DuPage County coming together for WARHOL exhibit

Communities across DuPage County have welcomed and promoted the exhibit. In Naperville, there are two Warhol-styled displays: a Campbell’s Soup can inside the 95th Street library, and the Nichols Library showcases Warhol-inspired pictures of four local Naperville celebrities. The pictures are part of the College of DuPage’s Public Art Project.

“She (Diana Martinez, Executive Director of WARHOL) really challenged each of the communities to come up with four notable, not necessarily famous but notable residents, so that we could really make this a county-wide event,” said Executive Director of the DuPage County Convention and Vistors Bureau, Beth Marchetti. “And to me, this is what product development is all about, right? Like where you’re creating an experience that touches so many different communities.”

Warhol’s style of art appeals to everyone

Andy Warhol is one of the most well-known American artists and he used different styles of art that attracts all types of people.

“The arts truly do appeal to everyone, whether you’re six years old or 70 years old,” said Bank of America Senior Vice President of Media Relations Diane Wagner. “You can take a look at what Warhol has done with his different mediums, whether it’s photography or print, black and white or color. It just truly has a feel for a cultural understanding of what art can do and how valuable it can be.”

Bank of America has its own Warhol art collection, which was established for the company’s ‘Art in Our Communities Program’. Its Warhol collection features rare complete portfolios and individual prints from the artist. The bank has loaned the pieces to be viewed at the WARHOL exhibit.

Warhol was a jack of all trades, as he spent time as a band manager and director, in addition to creating films, clothes, and of course, art. A distinctive style of his was pop art, which was sparked in the late 1950s.

Interactive pop art fun

The exhibit features a chance for kids and people of all ages to enjoy pop art in an interactive way.

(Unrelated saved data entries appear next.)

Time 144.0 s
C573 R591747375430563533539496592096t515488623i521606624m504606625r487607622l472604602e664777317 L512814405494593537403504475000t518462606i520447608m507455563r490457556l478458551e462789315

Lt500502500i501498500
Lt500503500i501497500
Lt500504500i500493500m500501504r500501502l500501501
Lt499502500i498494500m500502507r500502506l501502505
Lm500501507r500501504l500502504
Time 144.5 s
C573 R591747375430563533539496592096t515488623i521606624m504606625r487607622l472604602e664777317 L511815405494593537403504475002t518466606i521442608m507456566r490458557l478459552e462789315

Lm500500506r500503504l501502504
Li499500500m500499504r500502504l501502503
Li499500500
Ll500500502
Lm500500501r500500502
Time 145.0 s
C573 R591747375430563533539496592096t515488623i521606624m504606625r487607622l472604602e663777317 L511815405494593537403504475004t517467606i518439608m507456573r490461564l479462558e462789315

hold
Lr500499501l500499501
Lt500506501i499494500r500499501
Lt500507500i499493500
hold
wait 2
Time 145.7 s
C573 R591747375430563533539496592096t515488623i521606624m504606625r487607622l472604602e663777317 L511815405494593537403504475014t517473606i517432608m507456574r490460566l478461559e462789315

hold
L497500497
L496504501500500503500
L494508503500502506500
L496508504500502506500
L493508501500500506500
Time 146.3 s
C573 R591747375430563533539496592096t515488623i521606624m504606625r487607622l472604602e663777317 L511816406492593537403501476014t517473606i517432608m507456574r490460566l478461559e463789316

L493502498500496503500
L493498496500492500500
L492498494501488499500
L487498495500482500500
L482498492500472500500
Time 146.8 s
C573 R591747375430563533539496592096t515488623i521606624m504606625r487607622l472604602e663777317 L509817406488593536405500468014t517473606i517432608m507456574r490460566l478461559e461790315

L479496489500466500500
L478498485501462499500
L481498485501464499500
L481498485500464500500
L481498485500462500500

“I wanted kids to experience pop art in a fun way,” said Executive Director of WARHOL, Diana Martinez. “So as you see on the walls, we have like the pop art explosion, like that cartoon era. And cartoons were really big in that era as well.”

Other areas inside the WARHOL exhibit

Along with the Pop Art Factory and the Bank of America section, there are five different areas that people can visit.

“So right now, we’re actually in a black box theater that we’ve transformed into another gallery to show the photographs of our collection, which is a great space because it’s perfectly climate controlled and secure, just like a gallery space. But it’s a little more dramatic with the lighting,” said Curator of the Cleve Carney Museum of Art, Justin Witte.

Another one of the art center’s theatres was transformed into a re-creation of Studio 54. The studio highlights some of the fashion and culture that surrounded the space in which Warhol was frequently seen. Replica outfits from many popular celebrities are on display.

The art center also has a complete historical section. Witte and his staff were in charge of putting up walls for the display and wrote all about Warhol, telling his life from childhood through his death. It also explains his evolution as an artist and individual.

“We’ve also taken areas on our second floor and transformed them into gallery spaces to show Andy Warhol’s Silver Cloud installation and displays of Interview magazine, which he founded,” said Witte. “The area behind the art center has been transformed into a Central Park area. So we spread throughout the art center. So if you come here, it’s really like a bunch of separate shows, all covering a different facet of Warhol’s life.”

Creativity can be hard to find as an adult, but the staff at the art center say that this exhibit can help bring that spark back.

“We read every day, we have to do math in our head for, you know, buying things every day, but we also, as adults and as a society, don’t always give ourselves permission to be creative,” said Martinez. “And the minute I find that you give somebody that opportunity, they really enjoy it and it really does help you grow as a human.”